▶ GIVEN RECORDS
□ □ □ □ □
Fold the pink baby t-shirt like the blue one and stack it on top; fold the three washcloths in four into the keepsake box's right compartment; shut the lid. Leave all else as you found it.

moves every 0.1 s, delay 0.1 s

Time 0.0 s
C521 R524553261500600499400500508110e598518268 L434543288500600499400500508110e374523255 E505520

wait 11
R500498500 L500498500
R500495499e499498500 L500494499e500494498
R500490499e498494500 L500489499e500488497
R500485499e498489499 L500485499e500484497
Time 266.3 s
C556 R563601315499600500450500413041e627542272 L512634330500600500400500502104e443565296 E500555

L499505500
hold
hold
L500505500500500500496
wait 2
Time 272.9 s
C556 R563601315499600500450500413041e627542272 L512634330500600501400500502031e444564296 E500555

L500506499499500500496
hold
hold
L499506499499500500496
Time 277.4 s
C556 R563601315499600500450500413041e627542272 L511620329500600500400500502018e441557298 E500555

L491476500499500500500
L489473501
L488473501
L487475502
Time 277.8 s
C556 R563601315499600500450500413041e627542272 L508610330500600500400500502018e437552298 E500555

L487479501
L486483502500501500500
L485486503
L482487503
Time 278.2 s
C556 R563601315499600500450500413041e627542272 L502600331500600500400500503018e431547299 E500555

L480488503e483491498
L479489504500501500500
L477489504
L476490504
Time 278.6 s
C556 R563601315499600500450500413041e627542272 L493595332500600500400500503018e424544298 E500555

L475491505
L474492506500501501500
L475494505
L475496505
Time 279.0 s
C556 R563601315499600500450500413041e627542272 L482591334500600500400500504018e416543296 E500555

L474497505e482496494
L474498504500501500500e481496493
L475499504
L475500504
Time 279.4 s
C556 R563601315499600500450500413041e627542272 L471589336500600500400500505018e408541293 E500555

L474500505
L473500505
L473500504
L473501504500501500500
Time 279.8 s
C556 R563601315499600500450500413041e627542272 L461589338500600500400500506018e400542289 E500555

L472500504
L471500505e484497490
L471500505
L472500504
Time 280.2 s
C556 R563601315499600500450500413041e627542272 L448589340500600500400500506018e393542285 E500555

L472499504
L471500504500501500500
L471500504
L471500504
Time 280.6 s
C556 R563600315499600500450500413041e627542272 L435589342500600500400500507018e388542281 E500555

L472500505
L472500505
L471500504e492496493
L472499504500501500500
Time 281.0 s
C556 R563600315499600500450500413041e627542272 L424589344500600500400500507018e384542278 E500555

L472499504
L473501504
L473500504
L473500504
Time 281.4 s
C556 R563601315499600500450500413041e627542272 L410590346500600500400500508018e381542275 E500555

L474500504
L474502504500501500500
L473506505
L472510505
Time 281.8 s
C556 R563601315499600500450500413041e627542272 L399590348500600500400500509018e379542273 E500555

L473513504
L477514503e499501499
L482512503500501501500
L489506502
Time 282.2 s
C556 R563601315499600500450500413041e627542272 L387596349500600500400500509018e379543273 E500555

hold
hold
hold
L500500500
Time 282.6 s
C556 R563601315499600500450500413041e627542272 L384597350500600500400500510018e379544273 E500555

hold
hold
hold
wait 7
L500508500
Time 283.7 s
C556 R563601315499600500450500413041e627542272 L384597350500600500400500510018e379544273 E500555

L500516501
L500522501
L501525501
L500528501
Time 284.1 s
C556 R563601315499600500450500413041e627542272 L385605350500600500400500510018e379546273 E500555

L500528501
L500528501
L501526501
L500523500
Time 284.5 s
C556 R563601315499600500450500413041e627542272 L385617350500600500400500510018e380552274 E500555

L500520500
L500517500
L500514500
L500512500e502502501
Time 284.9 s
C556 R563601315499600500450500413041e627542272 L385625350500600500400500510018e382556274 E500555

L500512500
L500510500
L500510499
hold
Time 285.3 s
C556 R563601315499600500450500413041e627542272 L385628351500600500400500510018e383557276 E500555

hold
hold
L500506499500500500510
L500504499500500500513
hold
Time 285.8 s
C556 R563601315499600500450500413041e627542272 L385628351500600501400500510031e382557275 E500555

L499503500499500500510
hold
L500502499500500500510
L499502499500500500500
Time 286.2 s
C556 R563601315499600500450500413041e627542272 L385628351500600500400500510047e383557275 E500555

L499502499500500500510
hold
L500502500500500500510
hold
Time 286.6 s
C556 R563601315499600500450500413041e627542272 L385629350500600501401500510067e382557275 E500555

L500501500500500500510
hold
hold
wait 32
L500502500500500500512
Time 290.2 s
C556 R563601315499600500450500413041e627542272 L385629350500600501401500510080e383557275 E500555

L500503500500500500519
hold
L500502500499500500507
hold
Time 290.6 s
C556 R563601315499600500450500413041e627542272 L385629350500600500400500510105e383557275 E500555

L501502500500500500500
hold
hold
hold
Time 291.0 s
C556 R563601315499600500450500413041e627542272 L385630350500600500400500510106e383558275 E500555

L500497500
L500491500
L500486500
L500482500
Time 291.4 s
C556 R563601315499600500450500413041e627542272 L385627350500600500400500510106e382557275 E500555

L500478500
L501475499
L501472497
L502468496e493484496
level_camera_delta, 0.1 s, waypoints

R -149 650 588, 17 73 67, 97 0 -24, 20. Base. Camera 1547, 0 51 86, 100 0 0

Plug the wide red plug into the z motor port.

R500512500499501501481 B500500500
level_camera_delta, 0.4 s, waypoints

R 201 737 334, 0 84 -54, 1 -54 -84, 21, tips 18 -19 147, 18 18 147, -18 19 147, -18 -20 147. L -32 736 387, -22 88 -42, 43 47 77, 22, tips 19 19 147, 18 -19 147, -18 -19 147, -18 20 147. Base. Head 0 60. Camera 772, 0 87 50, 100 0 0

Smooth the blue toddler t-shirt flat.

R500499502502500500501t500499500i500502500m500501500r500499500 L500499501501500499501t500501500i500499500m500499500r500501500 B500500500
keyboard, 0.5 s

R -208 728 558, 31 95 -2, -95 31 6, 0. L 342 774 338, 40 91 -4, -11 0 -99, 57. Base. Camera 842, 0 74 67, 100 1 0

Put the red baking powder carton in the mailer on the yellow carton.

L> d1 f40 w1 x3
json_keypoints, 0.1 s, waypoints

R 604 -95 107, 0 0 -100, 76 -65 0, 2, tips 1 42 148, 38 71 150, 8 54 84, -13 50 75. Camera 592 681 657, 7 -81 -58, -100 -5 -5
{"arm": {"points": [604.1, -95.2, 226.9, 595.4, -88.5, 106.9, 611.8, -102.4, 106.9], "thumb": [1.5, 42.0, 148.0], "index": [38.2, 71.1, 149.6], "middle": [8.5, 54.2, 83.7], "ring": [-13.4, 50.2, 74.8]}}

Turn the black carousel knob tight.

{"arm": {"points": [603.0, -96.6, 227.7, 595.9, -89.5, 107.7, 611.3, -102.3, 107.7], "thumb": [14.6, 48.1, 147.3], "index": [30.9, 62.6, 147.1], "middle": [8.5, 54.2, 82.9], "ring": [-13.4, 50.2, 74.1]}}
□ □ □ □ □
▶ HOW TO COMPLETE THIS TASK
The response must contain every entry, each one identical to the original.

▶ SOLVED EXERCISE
Fold the pink baby t-shirt like the blue one and stack it on top; fold the three washcloths in four into the keepsake box's right compartment; shut the lid. Leave all else as you found it.

moves every 0.1 s, delay 0.1 s

Time 0.0 s
C521 R524553261500600499400500508110e598518268 L434543288500600499400500508110e374523255 E505520

wait 11
R500498500 L500498500
R500495499e499498500 L500494499e500494498
R500490499e498494500 L500489499e500488497
R500485499e498489499 L500485499e500484497
Time 266.3 s
C556 R563601315499600500450500413041e627542272 L512634330500600500400500502104e443565296 E500555

L499505500
hold
hold
L500505500500500500496
wait 2
Time 272.9 s
C556 R563601315499600500450500413041e627542272 L512634330500600501400500502031e444564296 E500555

L500506499499500500496
hold
hold
L499506499499500500496
Time 277.4 s
C556 R563601315499600500450500413041e627542272 L511620329500600500400500502018e441557298 E500555

L491476500499500500500
L489473501
L488473501
L487475502
Time 277.8 s
C556 R563601315499600500450500413041e627542272 L508610330500600500400500502018e437552298 E500555

L487479501
L486483502500501500500
L485486503
L482487503
Time 278.2 s
C556 R563601315499600500450500413041e627542272 L502600331500600500400500503018e431547299 E500555

L480488503e483491498
L479489504500501500500
L477489504
L476490504
Time 278.6 s
C556 R563601315499600500450500413041e627542272 L493595332500600500400500503018e424544298 E500555

L475491505
L474492506500501501500
L475494505
L475496505
Time 279.0 s
C556 R563601315499600500450500413041e627542272 L482591334500600500400500504018e416543296 E500555

L474497505e482496494
L474498504500501500500e481496493
L475499504
L475500504
Time 279.4 s
C556 R563601315499600500450500413041e627542272 L471589336500600500400500505018e408541293 E500555

L474500505
L473500505
L473500504
L473501504500501500500
Time 279.8 s
C556 R563601315499600500450500413041e627542272 L461589338500600500400500506018e400542289 E500555

L472500504
L471500505e484497490
L471500505
L472500504
Time 280.2 s
C556 R563601315499600500450500413041e627542272 L448589340500600500400500506018e393542285 E500555

L472499504
L471500504500501500500
L471500504
L471500504
Time 280.6 s
C556 R563600315499600500450500413041e627542272 L435589342500600500400500507018e388542281 E500555

L472500505
L472500505
L471500504e492496493
L472499504500501500500
Time 281.0 s
C556 R563600315499600500450500413041e627542272 L424589344500600500400500507018e384542278 E500555

L472499504
L473501504
L473500504
L473500504
Time 281.4 s
C556 R563601315499600500450500413041e627542272 L410590346500600500400500508018e381542275 E500555

L474500504
L474502504500501500500
L473506505
L472510505
Time 281.8 s
C556 R563601315499600500450500413041e627542272 L399590348500600500400500509018e379542273 E500555

L473513504
L477514503e499501499
L482512503500501501500
L489506502
Time 282.2 s
C556 R563601315499600500450500413041e627542272 L387596349500600500400500509018e379543273 E500555

hold
hold
hold
L500500500
Time 282.6 s
C556 R563601315499600500450500413041e627542272 L384597350500600500400500510018e379544273 E500555

hold
hold
hold
wait 7
L500508500
Time 283.7 s
C556 R563601315499600500450500413041e627542272 L384597350500600500400500510018e379544273 E500555

L500516501
L500522501
L501525501
L500528501
Time 284.1 s
C556 R563601315499600500450500413041e627542272 L385605350500600500400500510018e379546273 E500555

L500528501
L500528501
L501526501
L500523500
Time 284.5 s
C556 R563601315499600500450500413041e627542272 L385617350500600500400500510018e380552274 E500555

L500520500
L500517500
L500514500
L500512500e502502501
Time 284.9 s
C556 R563601315499600500450500413041e627542272 L385625350500600500400500510018e382556274 E500555

L500512500
L500510500
L500510499
hold
Time 285.3 s
C556 R563601315499600500450500413041e627542272 L385628351500600500400500510018e383557276 E500555

hold
hold
L500506499500500500510
L500504499500500500513
hold
Time 285.8 s
C556 R563601315499600500450500413041e627542272 L385628351500600501400500510031e382557275 E500555

L499503500499500500510
hold
L500502499500500500510
L499502499500500500500
Time 286.2 s
C556 R563601315499600500450500413041e627542272 L385628351500600500400500510047e383557275 E500555

L499502499500500500510
hold
L500502500500500500510
hold
Time 286.6 s
C556 R563601315499600500450500413041e627542272 L385629350500600501401500510067e382557275 E500555

L500501500500500500510
hold
hold
wait 32
L500502500500500500512
Time 290.2 s
C556 R563601315499600500450500413041e627542272 L385629350500600501401500510080e383557275 E500555

L500503500500500500519
hold
L500502500499500500507
hold
Time 290.6 s
C556 R563601315499600500450500413041e627542272 L385629350500600500400500510105e383557275 E500555

L501502500500500500500
hold
hold
hold
Time 291.0 s
C556 R563601315499600500450500413041e627542272 L385630350500600500400500510106e383558275 E500555

L500497500
L500491500
L500486500
L500482500
Time 291.4 s
C556 R563601315499600500450500413041e627542272 L385627350500600500400500510106e382557275 E500555

L500478500
L501475499
L501472497
L502468496e493484496
level_camera_delta, 0.1 s, waypoints

R -149 650 588, 17 73 67, 97 0 -24, 20. Base. Camera 1547, 0 51 86, 100 0 0

Plug the wide red plug into the z motor port.

R500512500499501501481 B500500500
level_camera_delta, 0.4 s, waypoints

R 201 737 334, 0 84 -54, 1 -54 -84, 21, tips 18 -19 147, 18 18 147, -18 19 147, -18 -20 147. L -32 736 387, -22 88 -42, 43 47 77, 22, tips 19 19 147, 18 -19 147, -18 -19 147, -18 20 147. Base. Head 0 60. Camera 772, 0 87 50, 100 0 0

Smooth the blue toddler t-shirt flat.

R500499502502500500501t500499500i500502500m500501500r500499500 L500499501501500499501t500501500i500499500m500499500r500501500 B500500500
keyboard, 0.5 s

R -208 728 558, 31 95 -2, -95 31 6, 0. L 342 774 338, 40 91 -4, -11 0 -99, 57. Base. Camera 842, 0 74 67, 100 1 0

Put the red baking powder carton in the mailer on the yellow carton.

L> d1 f40 w1 x3
json_keypoints, 0.1 s, waypoints

R 604 -95 107, 0 0 -100, 76 -65 0, 2, tips 1 42 148, 38 71 150, 8 54 84, -13 50 75. Camera 592 681 657, 7 -81 -58, -100 -5 -5
{"arm": {"points": [604.1, -95.2, 226.9, 595.4, -88.5, 106.9, 611.8, -102.4, 106.9], "thumb": [1.5, 42.0, 148.0], "index": [38.2, 71.1, 149.6], "middle": [8.5, 54.2, 83.7], "ring": [-13.4, 50.2, 74.8]}}

Turn the black carousel knob tight.

{"arm": {"points": [603.0, -96.6, 227.7, 595.9, -89.5, 107.7, 611.3, -102.3, 107.7], "thumb": [14.6, 48.1, 147.3], "index": [30.9, 62.6, 147.1], "middle": [8.5, 54.2, 82.9], "ring": [-13.4, 50.2, 74.1]}}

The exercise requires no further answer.